In 1885 Rev. C. Griffiths became the pastor in Brightlingsea, and Colchester appointed him as their honorary pastor. At this point the Colchester New Church was still a part of the General Conference of the New Church. However, in 1885 the Colchester society began to read sermons from New Church Life for their Sunday worship. New Church Life is a periodical of the General Church of the New Jerusalem. This might very well have been the beginning of the attraction to the distinctive ideas and principles of the General Church and its academy movement.

In 1890 Rev. C. Griffiths withdrew from the Colchester society because he disagreed with the members' strong sympathies for the General Church of the New Jerusalem. On 6 July Rev. William Frederic Pendleton (of the General Church) gave a sermon that greatly pleased the members in Colchester. On the same day Mr. McQueen became a member of the General Church Academy. The next year in 1891, on 27 March, the Colchester New Church officially withdrew from the Conference to become part of the General Church of the New Jerusalem.

In 1905 William Frederic Pendleton (by now the bishop of the General Church of the New Jerusalem) visited Colchester and discussed the possibility of opening a school, but it was decided that the time was not yet ripe for that.

In 1924 the church building was erected on 175 Maldon Road and around the same time Rev.
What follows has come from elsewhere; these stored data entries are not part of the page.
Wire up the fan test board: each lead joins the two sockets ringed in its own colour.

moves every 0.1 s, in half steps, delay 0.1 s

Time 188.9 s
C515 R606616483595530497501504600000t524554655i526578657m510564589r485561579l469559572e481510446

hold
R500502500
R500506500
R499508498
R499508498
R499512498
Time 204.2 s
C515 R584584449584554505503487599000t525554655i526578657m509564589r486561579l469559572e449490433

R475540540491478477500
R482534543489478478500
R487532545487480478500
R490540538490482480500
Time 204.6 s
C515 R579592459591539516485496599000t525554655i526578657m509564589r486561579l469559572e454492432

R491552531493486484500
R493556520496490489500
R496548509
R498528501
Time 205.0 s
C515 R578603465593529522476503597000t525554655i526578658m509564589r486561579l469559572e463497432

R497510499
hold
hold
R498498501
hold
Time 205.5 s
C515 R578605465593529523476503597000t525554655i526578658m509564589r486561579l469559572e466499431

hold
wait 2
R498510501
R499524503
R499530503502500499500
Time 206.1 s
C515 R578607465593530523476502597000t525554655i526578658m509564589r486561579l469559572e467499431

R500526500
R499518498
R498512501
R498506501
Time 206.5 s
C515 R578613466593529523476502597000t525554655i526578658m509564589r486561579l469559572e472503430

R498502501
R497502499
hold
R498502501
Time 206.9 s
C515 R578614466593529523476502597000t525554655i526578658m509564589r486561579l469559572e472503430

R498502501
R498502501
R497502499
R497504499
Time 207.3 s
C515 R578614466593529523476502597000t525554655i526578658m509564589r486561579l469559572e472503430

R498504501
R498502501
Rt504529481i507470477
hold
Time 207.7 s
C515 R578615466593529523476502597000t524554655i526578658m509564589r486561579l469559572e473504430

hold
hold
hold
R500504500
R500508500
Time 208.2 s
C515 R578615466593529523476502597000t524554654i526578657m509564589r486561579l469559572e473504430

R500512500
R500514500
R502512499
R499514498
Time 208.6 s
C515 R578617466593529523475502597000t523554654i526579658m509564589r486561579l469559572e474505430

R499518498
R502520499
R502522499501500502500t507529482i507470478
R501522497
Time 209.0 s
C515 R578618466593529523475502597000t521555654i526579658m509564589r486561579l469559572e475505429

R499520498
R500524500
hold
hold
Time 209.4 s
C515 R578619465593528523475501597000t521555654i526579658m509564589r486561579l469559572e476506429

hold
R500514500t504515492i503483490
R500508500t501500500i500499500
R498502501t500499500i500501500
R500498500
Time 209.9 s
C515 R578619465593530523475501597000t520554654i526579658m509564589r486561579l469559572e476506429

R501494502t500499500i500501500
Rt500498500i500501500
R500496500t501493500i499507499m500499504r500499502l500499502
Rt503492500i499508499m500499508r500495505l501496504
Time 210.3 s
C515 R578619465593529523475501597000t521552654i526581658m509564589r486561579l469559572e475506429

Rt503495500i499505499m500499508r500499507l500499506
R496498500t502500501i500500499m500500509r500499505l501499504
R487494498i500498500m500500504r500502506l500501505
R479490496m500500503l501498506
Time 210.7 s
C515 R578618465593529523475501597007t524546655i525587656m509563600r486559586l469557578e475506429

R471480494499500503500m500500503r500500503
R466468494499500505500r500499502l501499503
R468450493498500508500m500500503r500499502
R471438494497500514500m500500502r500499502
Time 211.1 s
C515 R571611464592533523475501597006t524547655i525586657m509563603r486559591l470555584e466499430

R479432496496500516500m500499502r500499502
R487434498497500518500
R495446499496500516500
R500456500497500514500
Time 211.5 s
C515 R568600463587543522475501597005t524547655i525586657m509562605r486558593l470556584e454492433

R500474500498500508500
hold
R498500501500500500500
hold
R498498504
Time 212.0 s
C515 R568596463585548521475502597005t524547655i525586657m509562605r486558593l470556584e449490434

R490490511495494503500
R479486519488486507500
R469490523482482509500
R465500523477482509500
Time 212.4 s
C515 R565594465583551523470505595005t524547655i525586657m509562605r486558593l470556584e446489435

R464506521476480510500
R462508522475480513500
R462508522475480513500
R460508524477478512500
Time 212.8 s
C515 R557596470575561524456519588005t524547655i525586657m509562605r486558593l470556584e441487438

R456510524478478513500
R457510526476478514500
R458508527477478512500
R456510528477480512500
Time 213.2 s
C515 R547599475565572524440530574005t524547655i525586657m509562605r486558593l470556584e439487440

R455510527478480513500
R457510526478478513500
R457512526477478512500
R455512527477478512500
Gyllenhaal became pastor of the society. In 1926 a day school was started under Muriel Gill.

In 1967 under the leadership of Rev. Frank Rose the church building was expanded. The sanctuary was extended two metres in length, a new school room, and a new entrance porch were added. The designer of the new additions was architect Geoff P. Dawson. The plan had been to dedicate the new school room on 10 December 1966, but building work only finished in mid-January 1967 and it was dedicated by bishop Willard Dandridge Pendleton on 15 April that year.

In 2024, a celebration was held to mark the centenary of the laying of the foundation stone, of the original church building in Maldon Road, on 22nd May 1924.

After more than 100 years, a final service of worship took place at the church in January 2025 and the building was sold.